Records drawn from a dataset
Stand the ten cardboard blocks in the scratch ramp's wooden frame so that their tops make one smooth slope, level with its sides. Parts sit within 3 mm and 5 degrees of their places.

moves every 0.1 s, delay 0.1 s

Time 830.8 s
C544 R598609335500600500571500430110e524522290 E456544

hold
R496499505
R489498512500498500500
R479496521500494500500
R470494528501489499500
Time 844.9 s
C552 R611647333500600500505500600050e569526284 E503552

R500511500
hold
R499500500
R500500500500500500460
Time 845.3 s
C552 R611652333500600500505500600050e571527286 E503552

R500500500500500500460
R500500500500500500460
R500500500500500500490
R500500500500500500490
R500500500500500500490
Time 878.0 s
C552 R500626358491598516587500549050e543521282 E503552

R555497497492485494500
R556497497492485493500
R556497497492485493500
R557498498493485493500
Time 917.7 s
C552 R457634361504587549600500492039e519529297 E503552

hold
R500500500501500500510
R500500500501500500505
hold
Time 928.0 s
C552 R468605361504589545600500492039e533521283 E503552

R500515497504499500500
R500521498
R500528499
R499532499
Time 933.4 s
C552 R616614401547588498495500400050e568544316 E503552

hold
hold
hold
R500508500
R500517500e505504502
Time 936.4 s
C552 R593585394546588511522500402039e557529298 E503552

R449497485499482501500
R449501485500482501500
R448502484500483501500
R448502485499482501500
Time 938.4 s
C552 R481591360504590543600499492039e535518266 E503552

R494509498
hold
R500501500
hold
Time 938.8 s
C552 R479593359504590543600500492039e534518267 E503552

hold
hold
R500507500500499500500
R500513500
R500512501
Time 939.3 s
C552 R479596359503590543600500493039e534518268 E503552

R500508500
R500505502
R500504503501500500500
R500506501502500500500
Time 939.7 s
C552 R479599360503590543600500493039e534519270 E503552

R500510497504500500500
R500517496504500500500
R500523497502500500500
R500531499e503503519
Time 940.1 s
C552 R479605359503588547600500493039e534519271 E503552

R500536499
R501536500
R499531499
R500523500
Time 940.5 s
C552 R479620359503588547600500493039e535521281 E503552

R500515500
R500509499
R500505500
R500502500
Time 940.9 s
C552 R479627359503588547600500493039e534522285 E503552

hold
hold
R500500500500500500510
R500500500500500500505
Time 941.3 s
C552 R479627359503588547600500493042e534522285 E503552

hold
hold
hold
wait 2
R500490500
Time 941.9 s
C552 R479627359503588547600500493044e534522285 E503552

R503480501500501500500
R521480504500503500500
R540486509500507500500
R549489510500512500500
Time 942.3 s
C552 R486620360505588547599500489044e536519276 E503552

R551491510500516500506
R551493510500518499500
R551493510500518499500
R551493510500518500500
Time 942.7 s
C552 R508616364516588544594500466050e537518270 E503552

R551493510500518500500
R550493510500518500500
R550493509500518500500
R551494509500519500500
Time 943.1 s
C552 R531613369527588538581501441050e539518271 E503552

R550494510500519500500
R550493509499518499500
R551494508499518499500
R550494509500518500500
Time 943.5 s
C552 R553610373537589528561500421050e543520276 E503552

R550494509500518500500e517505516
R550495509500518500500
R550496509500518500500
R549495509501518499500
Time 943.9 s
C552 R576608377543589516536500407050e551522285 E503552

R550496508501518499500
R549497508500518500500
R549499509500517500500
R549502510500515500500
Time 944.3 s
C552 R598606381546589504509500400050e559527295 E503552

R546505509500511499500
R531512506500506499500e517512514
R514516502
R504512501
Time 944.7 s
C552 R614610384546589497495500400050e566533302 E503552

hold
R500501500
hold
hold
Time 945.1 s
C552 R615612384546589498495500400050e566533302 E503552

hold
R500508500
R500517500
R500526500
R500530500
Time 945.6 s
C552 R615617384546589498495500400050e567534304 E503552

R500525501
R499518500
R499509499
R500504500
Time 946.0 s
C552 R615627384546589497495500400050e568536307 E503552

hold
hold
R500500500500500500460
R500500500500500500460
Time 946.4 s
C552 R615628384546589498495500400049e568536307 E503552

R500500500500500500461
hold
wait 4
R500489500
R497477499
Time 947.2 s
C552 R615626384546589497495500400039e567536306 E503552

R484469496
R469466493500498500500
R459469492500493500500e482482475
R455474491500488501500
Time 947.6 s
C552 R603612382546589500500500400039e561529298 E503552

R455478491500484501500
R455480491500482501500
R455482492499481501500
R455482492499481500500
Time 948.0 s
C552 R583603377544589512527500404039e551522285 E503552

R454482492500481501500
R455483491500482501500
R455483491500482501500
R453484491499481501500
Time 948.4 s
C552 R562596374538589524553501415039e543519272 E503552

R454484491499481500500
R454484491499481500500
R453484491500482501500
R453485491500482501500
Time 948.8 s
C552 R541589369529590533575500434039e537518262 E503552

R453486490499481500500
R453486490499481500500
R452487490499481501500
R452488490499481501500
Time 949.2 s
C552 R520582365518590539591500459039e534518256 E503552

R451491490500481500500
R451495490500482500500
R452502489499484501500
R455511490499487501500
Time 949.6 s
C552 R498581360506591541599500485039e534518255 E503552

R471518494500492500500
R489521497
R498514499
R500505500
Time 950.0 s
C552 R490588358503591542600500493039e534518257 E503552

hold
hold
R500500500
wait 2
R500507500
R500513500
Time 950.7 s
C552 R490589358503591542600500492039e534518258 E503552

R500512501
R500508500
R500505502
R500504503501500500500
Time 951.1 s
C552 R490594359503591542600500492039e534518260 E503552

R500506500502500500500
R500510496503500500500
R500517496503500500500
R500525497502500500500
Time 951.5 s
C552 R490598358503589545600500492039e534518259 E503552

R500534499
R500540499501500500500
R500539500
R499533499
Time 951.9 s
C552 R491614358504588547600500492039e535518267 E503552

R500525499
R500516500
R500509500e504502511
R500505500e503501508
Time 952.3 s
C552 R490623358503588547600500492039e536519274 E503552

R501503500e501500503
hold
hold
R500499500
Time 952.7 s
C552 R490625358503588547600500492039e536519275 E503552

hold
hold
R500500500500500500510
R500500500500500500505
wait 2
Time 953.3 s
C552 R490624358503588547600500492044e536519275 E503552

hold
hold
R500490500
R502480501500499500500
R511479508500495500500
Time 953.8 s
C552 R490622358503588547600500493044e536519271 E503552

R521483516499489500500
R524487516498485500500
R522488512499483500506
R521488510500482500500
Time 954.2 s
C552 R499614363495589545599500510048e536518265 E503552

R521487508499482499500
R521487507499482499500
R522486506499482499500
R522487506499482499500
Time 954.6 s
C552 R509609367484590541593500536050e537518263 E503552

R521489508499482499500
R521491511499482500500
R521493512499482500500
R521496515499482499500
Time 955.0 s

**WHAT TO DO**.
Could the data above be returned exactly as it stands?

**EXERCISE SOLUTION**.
Stand the ten cardboard blocks in the scratch ramp's wooden frame so that their tops make one smooth slope, level with its sides. Parts sit within 3 mm and 5 degrees of their places.

moves every 0.1 s, delay 0.1 s

Time 830.8 s
C544 R598609335500600500571500430110e524522290 E456544

hold
R496499505
R489498512500498500500
R479496521500494500500
R470494528501489499500
Time 844.9 s
C552 R611647333500600500505500600050e569526284 E503552

R500511500
hold
R499500500
R500500500500500500460
Time 845.3 s
C552 R611652333500600500505500600050e571527286 E503552

R500500500500500500460
R500500500500500500460
R500500500500500500490
R500500500500500500490
R500500500500500500490
Time 878.0 s
C552 R500626358491598516587500549050e543521282 E503552

R555497497492485494500
R556497497492485493500
R556497497492485493500
R557498498493485493500
Time 917.7 s
C552 R457634361504587549600500492039e519529297 E503552

hold
R500500500501500500510
R500500500501500500505
hold
Time 928.0 s
C552 R468605361504589545600500492039e533521283 E503552

R500515497504499500500
R500521498
R500528499
R499532499
Time 933.4 s
C552 R616614401547588498495500400050e568544316 E503552

hold
hold
hold
R500508500
R500517500e505504502
Time 936.4 s
C552 R593585394546588511522500402039e557529298 E503552

R449497485499482501500
R449501485500482501500
R448502484500483501500
R448502485499482501500
Time 938.4 s
C552 R481591360504590543600499492039e535518266 E503552

R494509498
hold
R500501500
hold
Time 938.8 s
C552 R479593359504590543600500492039e534518267 E503552

hold
hold
R500507500500499500500
R500513500
R500512501
Time 939.3 s
C552 R479596359503590543600500493039e534518268 E503552

R500508500
R500505502
R500504503501500500500
R500506501502500500500
Time 939.7 s
C552 R479599360503590543600500493039e534519270 E503552

R500510497504500500500
R500517496504500500500
R500523497502500500500
R500531499e503503519
Time 940.1 s
C552 R479605359503588547600500493039e534519271 E503552

R500536499
R501536500
R499531499
R500523500
Time 940.5 s
C552 R479620359503588547600500493039e535521281 E503552

R500515500
R500509499
R500505500
R500502500
Time 940.9 s
C552 R479627359503588547600500493039e534522285 E503552

hold
hold
R500500500500500500510
R500500500500500500505
Time 941.3 s
C552 R479627359503588547600500493042e534522285 E503552

hold
hold
hold
wait 2
R500490500
Time 941.9 s
C552 R479627359503588547600500493044e534522285 E503552

R503480501500501500500
R521480504500503500500
R540486509500507500500
R549489510500512500500
Time 942.3 s
C552 R486620360505588547599500489044e536519276 E503552

R551491510500516500506
R551493510500518499500
R551493510500518499500
R551493510500518500500
Time 942.7 s
C552 R508616364516588544594500466050e537518270 E503552

R551493510500518500500
R550493510500518500500
R550493509500518500500
R551494509500519500500
Time 943.1 s
C552 R531613369527588538581501441050e539518271 E503552

R550494510500519500500
R550493509499518499500
R551494508499518499500
R550494509500518500500
Time 943.5 s
C552 R553610373537589528561500421050e543520276 E503552

R550494509500518500500e517505516
R550495509500518500500
R550496509500518500500
R549495509501518499500
Time 943.9 s
C552 R576608377543589516536500407050e551522285 E503552

R550496508501518499500
R549497508500518500500
R549499509500517500500
R549502510500515500500
Time 944.3 s
C552 R598606381546589504509500400050e559527295 E503552

R546505509500511499500
R531512506500506499500e517512514
R514516502
R504512501
Time 944.7 s
C552 R614610384546589497495500400050e566533302 E503552

hold
R500501500
hold
hold
Time 945.1 s
C552 R615612384546589498495500400050e566533302 E503552

hold
R500508500
R500517500
R500526500
R500530500
Time 945.6 s
C552 R615617384546589498495500400050e567534304 E503552

R500525501
R499518500
R499509499
R500504500
Time 946.0 s
C552 R615627384546589497495500400050e568536307 E503552

hold
hold
R500500500500500500460
R500500500500500500460
Time 946.4 s
C552 R615628384546589498495500400049e568536307 E503552

R500500500500500500461
hold
wait 4
R500489500
R497477499
Time 947.2 s
C552 R615626384546589497495500400039e567536306 E503552

R484469496
R469466493500498500500
R459469492500493500500e482482475
R455474491500488501500
Time 947.6 s
C552 R603612382546589500500500400039e561529298 E503552

R455478491500484501500
R455480491500482501500
R455482492499481501500
R455482492499481500500
Time 948.0 s
C552 R583603377544589512527500404039e551522285 E503552

R454482492500481501500
R455483491500482501500
R455483491500482501500
R453484491499481501500
Time 948.4 s
C552 R562596374538589524553501415039e543519272 E503552

R454484491499481500500
R454484491499481500500
R453484491500482501500
R453485491500482501500
Time 948.8 s
C552 R541589369529590533575500434039e537518262 E503552

R453486490499481500500
R453486490499481500500
R452487490499481501500
R452488490499481501500
Time 949.2 s
C552 R520582365518590539591500459039e534518256 E503552

R451491490500481500500
R451495490500482500500
R452502489499484501500
R455511490499487501500
Time 949.6 s
C552 R498581360506591541599500485039e534518255 E503552

R471518494500492500500
R489521497
R498514499
R500505500
Time 950.0 s
C552 R490588358503591542600500493039e534518257 E503552

hold
hold
R500500500
wait 2
R500507500
R500513500
Time 950.7 s
C552 R490589358503591542600500492039e534518258 E503552

R500512501
R500508500
R500505502
R500504503501500500500
Time 951.1 s
C552 R490594359503591542600500492039e534518260 E503552

R500506500502500500500
R500510496503500500500
R500517496503500500500
R500525497502500500500
Time 951.5 s
C552 R490598358503589545600500492039e534518259 E503552

R500534499
R500540499501500500500
R500539500
R499533499
Time 951.9 s
C552 R491614358504588547600500492039e535518267 E503552

R500525499
R500516500
R500509500e504502511
R500505500e503501508
Time 952.3 s
C552 R490623358503588547600500492039e536519274 E503552

R501503500e501500503
hold
hold
R500499500
Time 952.7 s
C552 R490625358503588547600500492039e536519275 E503552

hold
hold
R500500500500500500510
R500500500500500500505
wait 2
Time 953.3 s
C552 R490624358503588547600500492044e536519275 E503552

hold
hold
R500490500
R502480501500499500500
R511479508500495500500
Time 953.8 s
C552 R490622358503588547600500493044e536519271 E503552

R521483516499489500500
R524487516498485500500
R522488512499483500506
R521488510500482500500
Time 954.2 s
C552 R499614363495589545599500510048e536518265 E503552

R521487508499482499500
R521487507499482499500
R522486506499482499500
R522487506499482499500
Time 954.6 s
C552 R509609367484590541593500536050e537518263 E503552

R521489508499482499500
R521491511499482500500
R521493512499482500500
R521496515499482499500
Time 955.0 s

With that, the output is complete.